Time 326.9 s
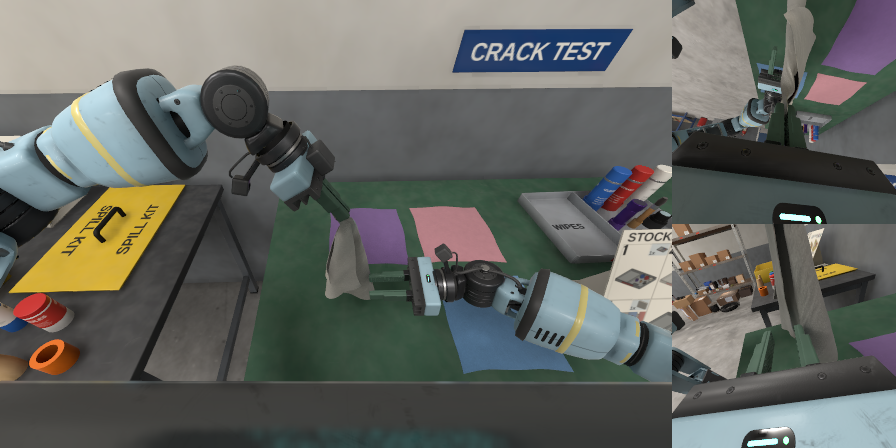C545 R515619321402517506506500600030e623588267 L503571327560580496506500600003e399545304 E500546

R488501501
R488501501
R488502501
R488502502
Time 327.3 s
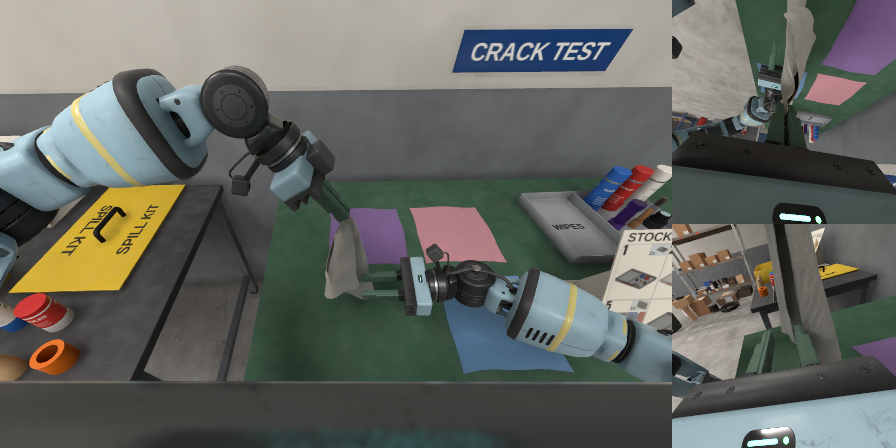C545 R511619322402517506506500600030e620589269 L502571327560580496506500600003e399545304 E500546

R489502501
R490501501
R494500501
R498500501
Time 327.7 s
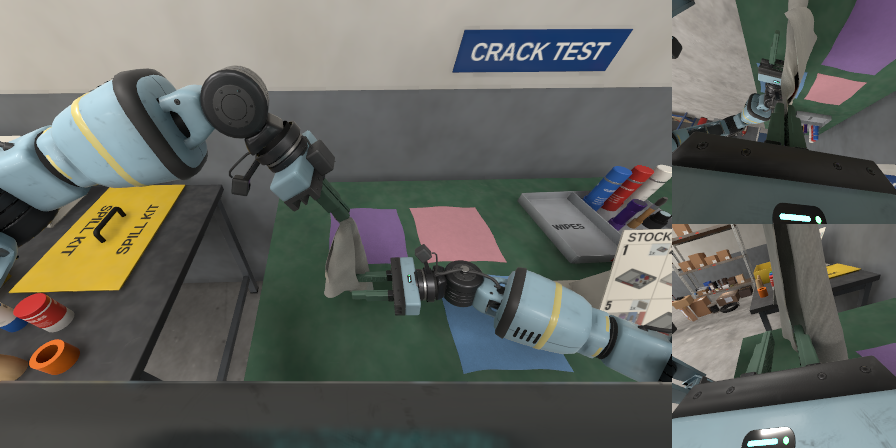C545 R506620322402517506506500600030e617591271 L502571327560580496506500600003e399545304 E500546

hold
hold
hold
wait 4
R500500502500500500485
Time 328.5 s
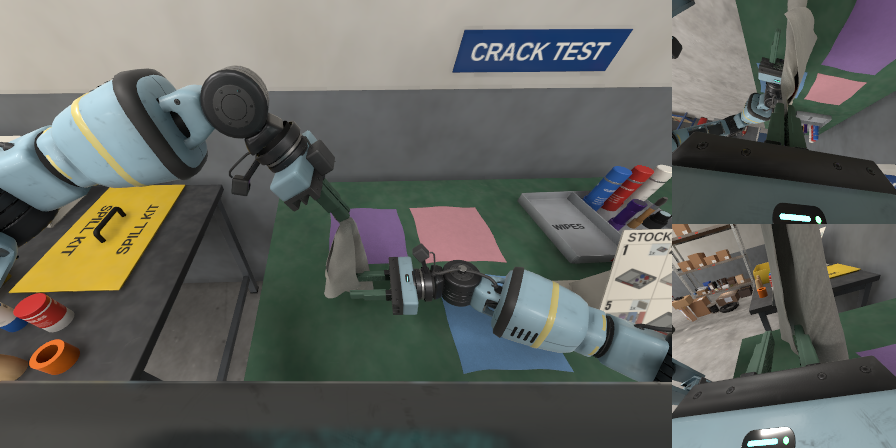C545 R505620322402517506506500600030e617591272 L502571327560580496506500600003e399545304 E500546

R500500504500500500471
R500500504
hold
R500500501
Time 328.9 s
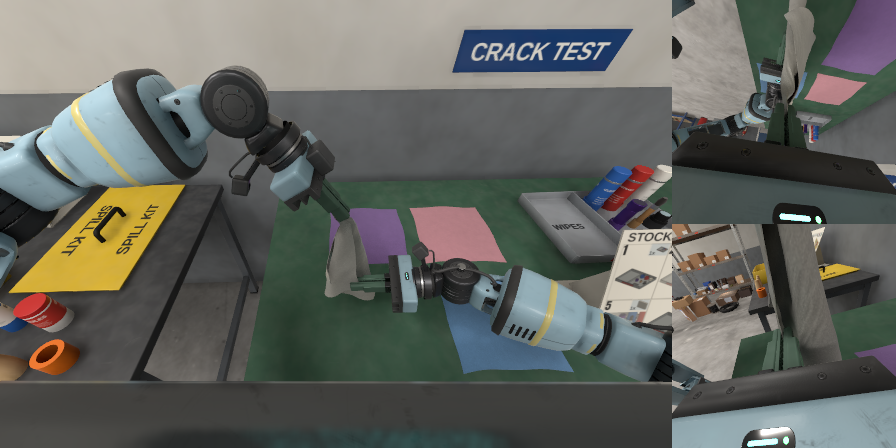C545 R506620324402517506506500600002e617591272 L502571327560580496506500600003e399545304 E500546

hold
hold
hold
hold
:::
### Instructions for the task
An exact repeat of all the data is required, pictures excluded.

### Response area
Time 326.9 s
C545 R515619321402517506506500600030e623588267 L503571327560580496506500600003e399545304 E500546

R488501501
R488501501
R488502501
R488502502
Time 327.3 s
C545 R511619322402517506506500600030e620589269 L502571327560580496506500600003e399545304 E500546

R489502501
R490501501
R494500501
R498500501
Time 327.7 s
C545 R506620322402517506506500600030e617591271 L502571327560580496506500600003e399545304 E500546

hold
hold
hold
wait 4
R500500502500500500485
Time 328.5 s
C545 R505620322402517506506500600030e617591272 L502571327560580496506500600003e399545304 E500546

R500500504500500500471
R500500504
hold
R500500501
Time 328.9 s
C545 R506620324402517506506500600002e617591272 L502571327560580496506500600003e399545304 E500546

hold
hold
hold
hold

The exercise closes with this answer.